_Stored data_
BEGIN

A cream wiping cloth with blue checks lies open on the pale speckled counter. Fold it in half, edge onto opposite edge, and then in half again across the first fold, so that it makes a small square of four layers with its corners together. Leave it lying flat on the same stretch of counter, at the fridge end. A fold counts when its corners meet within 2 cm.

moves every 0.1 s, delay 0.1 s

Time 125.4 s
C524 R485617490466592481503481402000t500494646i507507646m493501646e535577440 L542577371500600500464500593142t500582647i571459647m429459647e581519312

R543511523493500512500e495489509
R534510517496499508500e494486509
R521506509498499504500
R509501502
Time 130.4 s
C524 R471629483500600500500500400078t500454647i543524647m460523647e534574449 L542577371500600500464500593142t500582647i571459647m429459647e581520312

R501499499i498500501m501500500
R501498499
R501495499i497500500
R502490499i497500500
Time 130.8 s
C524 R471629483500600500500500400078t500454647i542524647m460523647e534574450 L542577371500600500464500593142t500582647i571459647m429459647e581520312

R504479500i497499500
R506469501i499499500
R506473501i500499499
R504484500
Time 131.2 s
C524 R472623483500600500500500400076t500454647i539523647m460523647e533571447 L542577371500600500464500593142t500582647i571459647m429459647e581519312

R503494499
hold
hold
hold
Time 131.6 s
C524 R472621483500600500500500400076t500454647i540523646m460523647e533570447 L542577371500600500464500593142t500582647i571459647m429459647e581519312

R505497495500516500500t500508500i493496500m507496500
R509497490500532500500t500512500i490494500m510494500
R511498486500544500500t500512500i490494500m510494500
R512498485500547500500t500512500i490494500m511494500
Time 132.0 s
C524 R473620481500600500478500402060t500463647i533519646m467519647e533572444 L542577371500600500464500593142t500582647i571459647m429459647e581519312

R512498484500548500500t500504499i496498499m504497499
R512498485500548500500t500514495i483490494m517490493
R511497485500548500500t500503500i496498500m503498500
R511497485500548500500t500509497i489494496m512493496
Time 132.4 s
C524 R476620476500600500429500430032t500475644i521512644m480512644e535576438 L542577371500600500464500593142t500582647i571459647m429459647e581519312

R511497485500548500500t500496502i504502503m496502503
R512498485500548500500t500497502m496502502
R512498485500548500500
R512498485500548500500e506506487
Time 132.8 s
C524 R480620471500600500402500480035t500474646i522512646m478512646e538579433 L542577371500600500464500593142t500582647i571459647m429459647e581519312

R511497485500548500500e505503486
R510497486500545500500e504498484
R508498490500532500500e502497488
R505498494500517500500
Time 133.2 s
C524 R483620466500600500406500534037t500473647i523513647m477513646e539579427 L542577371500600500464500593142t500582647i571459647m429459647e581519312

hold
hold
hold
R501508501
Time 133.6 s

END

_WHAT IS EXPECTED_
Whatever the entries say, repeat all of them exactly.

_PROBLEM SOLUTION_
A cream wiping cloth with blue checks lies open on the pale speckled counter. Fold it in half, edge onto opposite edge, and then in half again across the first fold, so that it makes a small square of four layers with its corners together. Leave it lying flat on the same stretch of counter, at the fridge end. A fold counts when its corners meet within 2 cm.

moves every 0.1 s, delay 0.1 s

Time 125.4 s
C524 R485617490466592481503481402000t500494646i507507646m493501646e535577440 L542577371500600500464500593142t500582647i571459647m429459647e581519312

R543511523493500512500e495489509
R534510517496499508500e494486509
R521506509498499504500
R509501502
Time 130.4 s
C524 R471629483500600500500500400078t500454647i543524647m460523647e534574449 L542577371500600500464500593142t500582647i571459647m429459647e581520312

R501499499i498500501m501500500
R501498499
R501495499i497500500
R502490499i497500500
Time 130.8 s
C524 R471629483500600500500500400078t500454647i542524647m460523647e534574450 L542577371500600500464500593142t500582647i571459647m429459647e581520312

R504479500i497499500
R506469501i499499500
R506473501i500499499
R504484500
Time 131.2 s
C524 R472623483500600500500500400076t500454647i539523647m460523647e533571447 L542577371500600500464500593142t500582647i571459647m429459647e581519312

R503494499
hold
hold
hold
Time 131.6 s
C524 R472621483500600500500500400076t500454647i540523646m460523647e533570447 L542577371500600500464500593142t500582647i571459647m429459647e581519312

R505497495500516500500t500508500i493496500m507496500
R509497490500532500500t500512500i490494500m510494500
R511498486500544500500t500512500i490494500m510494500
R512498485500547500500t500512500i490494500m511494500
Time 132.0 s
C524 R473620481500600500478500402060t500463647i533519646m467519647e533572444 L542577371500600500464500593142t500582647i571459647m429459647e581519312

R512498484500548500500t500504499i496498499m504497499
R512498485500548500500t500514495i483490494m517490493
R511497485500548500500t500503500i496498500m503498500
R511497485500548500500t500509497i489494496m512493496
Time 132.4 s
C524 R476620476500600500429500430032t500475644i521512644m480512644e535576438 L542577371500600500464500593142t500582647i571459647m429459647e581519312

R511497485500548500500t500496502i504502503m496502503
R512498485500548500500t500497502m496502502
R512498485500548500500
R512498485500548500500e506506487
Time 132.8 s
C524 R480620471500600500402500480035t500474646i522512646m478512646e538579433 L542577371500600500464500593142t500582647i571459647m429459647e581519312

R511497485500548500500e505503486
R510497486500545500500e504498484
R508498490500532500500e502497488
R505498494500517500500
Time 133.2 s
C524 R483620466500600500406500534037t500473647i523513647m477513646e539579427 L542577371500600500464500593142t500582647i571459647m429459647e581519312

hold
hold
hold
R501508501
Time 133.6 s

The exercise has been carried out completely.